Teriflunomide: relevant potential dual mechanisms of actions. Teriflunomide may express a dual action relevant to active COVID-19 infection. Teriflunomide could potentially interfere with viral replication in infected cells by blocking de novo pyrimidine synthesis and exerting an antiviral effect (left image). In addition, within immune cells (right image), teriflunomide could dampen the unwanted host immune activation through three distinct mechanisms: 1. reducing cytokine production, in particular IL-6, which is thought to contribute to acute respiratory distress syndrome in COVID-19 infection; 2. decreasing immune cell activation by disrupting interactions with antigen-presenting cells (via non-DHOH-mediated impairment of integrin activation and decreased protein aggregation); and 3. blocking cell proliferation through depletion of the intracellular pyrimidine pool

In addition, there is emerging evidence suggesting a direct antiviral effect for teriflunomide and other DHODH inhibitors against a range of viruses such as Theiler’s, virulent Newcastle disease, respiratory syncytial, Ebola, cytomegalovirus, Epstein–Barr, and picornavirus (foot-and-mouth disease) [25,26,27,28]. Moreover, a preliminary pre-clinical study suggests that teriflunomide could combat COVID-19 though dual antiviral and immunomodulatory actions [29]. The proposed main mechanism of antiviral action is depletion of cellular de novo nucleotides biosynthesis, which is required for viral replication (Fig. 3).

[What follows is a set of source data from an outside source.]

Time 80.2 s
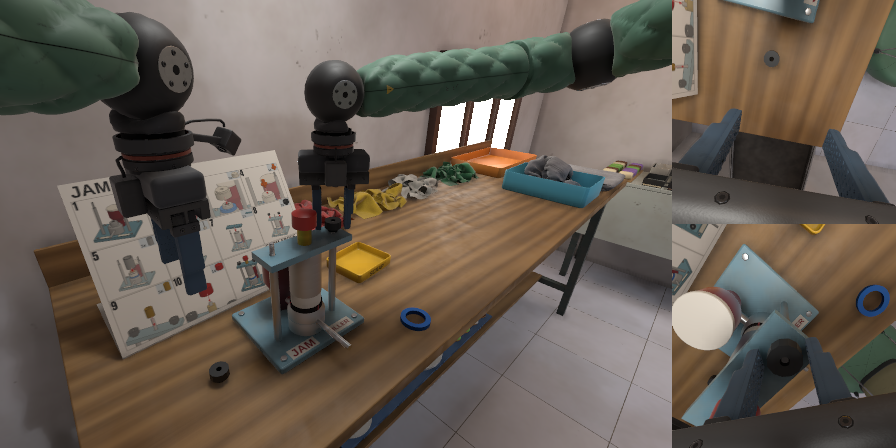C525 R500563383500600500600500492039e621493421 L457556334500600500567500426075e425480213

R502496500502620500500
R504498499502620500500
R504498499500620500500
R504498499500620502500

However, these data should be interpreted with caution, given that there are no clinical studies to date directly demonstrating an antiviral effect of teriflunomide in humans.

Patient 5 had the highest risk of mortality from COVID-19 (due to age and hypertension) and required an intensive care admission for a bacterial infection preceding COVID-19. However, even in the face of these hazards, she recovered completely from COVID-19 while continuing to be treated with teriflunomide. On the other hand, it is important to note that this patient was different from the other four patients, given that she was on a lower (every other day) dose of teriflunomide during the COVID-19 illness and did not receive the drug for 12 days preceding infection. However, given the long half-life of teriflunomide, the drug most likely had carry-over biologic effects in the days immediately preceding the onset of COVID-19 [30].

In conclusion, our observations suggest that teriflunomide may not need to be discontinued in patients with MS who develop an active COVID-19 infection. Furthermore, additional studies may be warranted to assess if the drug can be used to treat COVID-19. However, we must acknowledge that the favorable outcome in our patients may have been unrelated to teriflunomide, given that most patients recover spontaneously without treatment. Moreover, this case series was small, retrospective, open-label, uncontrolled, and non-randomized; future studies are necessary to confirm and extend our preliminary findings.